By: Paul Mabote
“Corruption has become a fabric of our country and that is a very sad reality. Every single sector seems to be plagued with corruption, and it seems to be far worse in the public sector.” That is a concerned statement made by Irvin Chauke. Chauke is a 2015 Activator and also an associate attorney who was born and bred in Orange Farm, Gauteng.
On whether he believes the future of our coming generations is safe or not, he assertively answers: “No! …Recently a Ministerial task team released a report that found that there is sexual exploitation in the SANDF; where women are expected to trade sex for employment. We have members of the SAPS who constantly take bribes. The SANDF and SAPS are institutions that are expected to enforce the law, yet they are guilty of doing the opposite!
South Africa loses billions of rands every year because of the looting of state institutions; that is the reason why ESKOM, SABC, local municipalities and SAA, among others, are failing at their mandate. If the youth and society cannot trust the police, public hospitals and municipalities to deliver the expected services, it is very difficult for me to say that the future of the next generation is safe. Until we get rid of the culture of corruption, none of our futures are safe!”
Catalysts of corruption
Chauke believes the lack of leadership, adequate education and greed are what perpetuate the levels of corruption in South Africa, and that at the deepest core are politics. He explains: “In our country we have a system that allows politicians to flourish! Jacob Zuma is a good example of terrible leadership, because he managed to sell a whole country to the public sector.”
“Politicians play a major part in perpetuating corruption.” He continues. “…The rise of tenderpreneurs is fuelled by politicians who give themselves tenders through companies that are owned by their friends or give out tenders and get kickbacks. Corrupt politicians operate with impunity and as long as that continues to happen, corruption will continue to thrive.”
It begins at home
Irvin does not believe that corruption is limited only to those in power, but that as society, we have learned to be corrupt; exemplifying that a person can drink and drive, trusting that they can bribe a police officer if they get stopped on the road.

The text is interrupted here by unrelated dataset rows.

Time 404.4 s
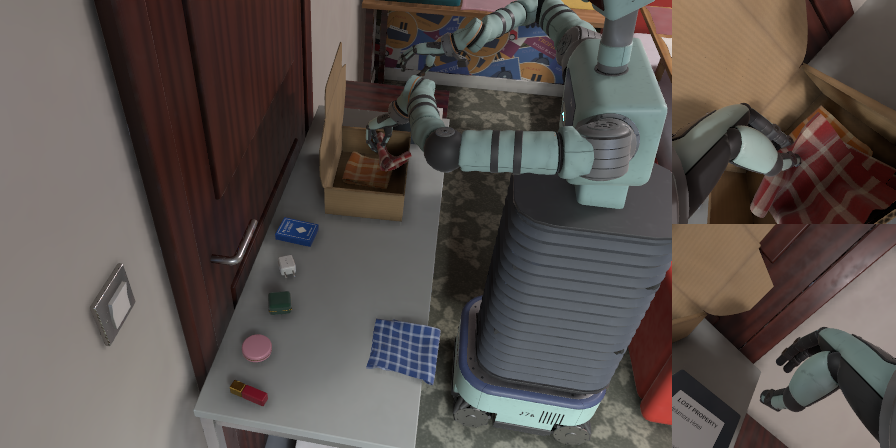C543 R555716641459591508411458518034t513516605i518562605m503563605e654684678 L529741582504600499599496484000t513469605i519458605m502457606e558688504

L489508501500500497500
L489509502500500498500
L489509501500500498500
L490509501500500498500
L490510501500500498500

“When a person wants a driver’s license, they budget for corruption” he adds. “We easily accept as society that when you want something, you have to pay extra for it. We need to get rid of the shortcut mentality and understand that for that for each corrupt activity, there is someone who loses out.”
As a qualified attorney, Chauke is not hesitant to acknowledge that the Judiciary system has got its own failings, stating that there are situations where if you do not bribe a police official, clerks or prosecutors, then your case might have unnecessary delays. “Simple things like getting letters of authority can take forever if you are not willing to bribe an official at the masters.” He points out.
What you do not know…
“I think when people are in a position of authority they tend to take advantage. To a large extent corruption does affect people with less education and information, because they do not know when they are being taken advantage of or how to address a situation where a public official requests a bribe just to do their job. People who are more educated tend to be more informed and less gullible.”
Question: Do you think that the youth are able to help fight corruption?
“It is in fact their duty to fight corruption or else they will not have opportunities to better themselves. Their role is to fight for their beliefs and the recent protest shows how the youth can help in this fight. The emergence of youth based political parties that can run in local elections is another way the youth can contribute. We just need a youth that is informed and willing to participate in the democracy of our country. Once a person is principled, they can never be corrupted.”